Captain Beatty feels nothing for this woman. He sees her as an object standing in the way of him completing his job and burning her books. When she threatens to stay behind and die in her house with her books, Beatty doesn't care. He warns her, but when she starts the fire herself, he isn't even phased. He tells the other firemen that it is all in a day's work and she was a fanatic anyway. Beatty could be considered past feeling in this case.


Mildred is the perfect example of what their society would consider a good citizen. She stays in her house distracted and selfish all day long. When Montag tells her that he is frustrated, and doesn't know what to do, she advises him to do the following:



"Go take the beetle. . . I always like to drive fast when I feel that way. . . It's fun out in the country. You hit rabbits, sometimes you hit dogs. Go take the beetle" (64).



The above passage demonstrates Mildred's lack of emotion for killing rabbits and dogs. She uses a vehicle to take out her frustrations on innocent animals and doesn't care one bit. Mildred's friends are just like her, too. When Montag asks Mrs. Phelps about her third husband, she says that they are both so independent that when he left for war, they didn't cry or hug--he just left. She also says the following:



"I'm not worried. . . I'll let Pete do all the worrying. . . Not me. I'm not worried" (94).



Mrs. Phelps shows her lack of emotion for her husband as he goes off to war and she won't worry one bit.
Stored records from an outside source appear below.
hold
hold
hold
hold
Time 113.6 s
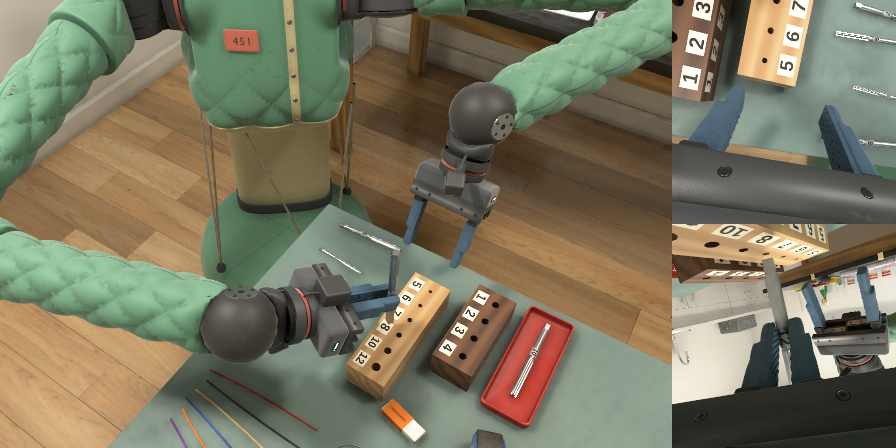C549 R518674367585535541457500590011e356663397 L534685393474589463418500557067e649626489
It is at this point that Montag is past feeling, as follows:



"Montag said nothing but stood looking at the women's faces as he had once looked at the aces of saints in a strange church he had entered when he was a child. . . But there was nothing, nothing; it was a stroll through another store, and his currency strange and unusable there, and his passion cold, even when he touched the wood and plaster and clay. So it was now, in his own parlor, with these women. . . (95).



Montag isn't surprised to hear that Mrs. Phelps shows no real emotion because she's never felt it her whole life. To make matters worse, Mrs. Bowles shows her true colors when she talks about her children as if they were laundry:



"I plunk the children in school nine days out of ten. . . You heave them into the 'parlor' and turn on the switch. It's like washing clothes: stuff laundry in and slam the lid" (96).
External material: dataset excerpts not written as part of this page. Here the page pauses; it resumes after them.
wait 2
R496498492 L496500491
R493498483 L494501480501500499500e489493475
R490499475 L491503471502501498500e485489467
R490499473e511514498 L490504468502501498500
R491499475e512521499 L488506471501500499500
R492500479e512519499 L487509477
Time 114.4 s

There's absolutely no motherly love from Mrs. Bowles. It's as if the whole society knows nothing about true emotion because everyone seems to be strangers to it. It's probably a vicious cycle that each generation has grown up without. Real authentic relationships are absent in this society because everyone is taught hedonism from birth.
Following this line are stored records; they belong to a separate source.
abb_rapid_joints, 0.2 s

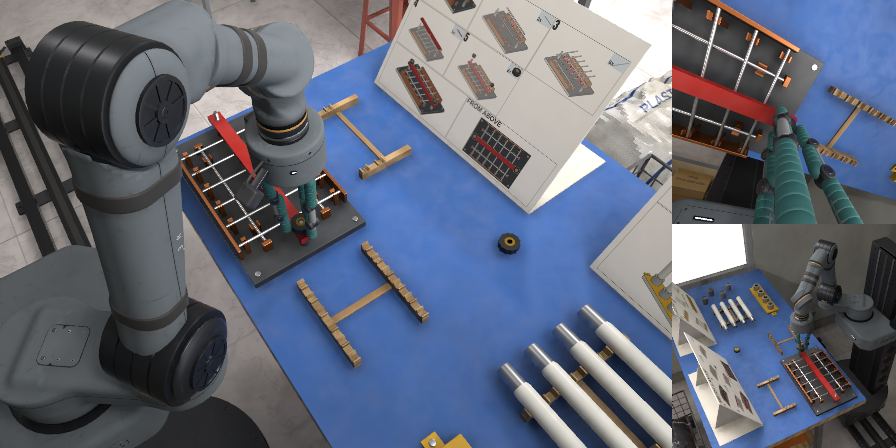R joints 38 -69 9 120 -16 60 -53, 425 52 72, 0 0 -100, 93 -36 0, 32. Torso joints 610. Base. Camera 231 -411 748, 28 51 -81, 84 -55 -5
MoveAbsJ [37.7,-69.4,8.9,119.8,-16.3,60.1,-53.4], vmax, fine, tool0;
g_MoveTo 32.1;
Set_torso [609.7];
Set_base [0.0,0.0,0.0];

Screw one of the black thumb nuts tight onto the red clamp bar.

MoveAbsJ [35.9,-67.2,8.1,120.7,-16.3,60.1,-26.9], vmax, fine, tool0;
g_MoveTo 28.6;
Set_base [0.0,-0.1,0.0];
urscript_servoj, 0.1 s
The closest Faber comes to showing a lack of emotion is after he's explained to Montag how everything became so bad. He says, "Patience, Montag. Let the war turn off the 'families.' Our civilization if slinging itself to pieces. Stand back from the centrifuge" (87). Faber's advice is to stand back, stay out of the fight, and let everyone blow themselves away. He's hoping that a war will take care of everything so he doesn't have to care.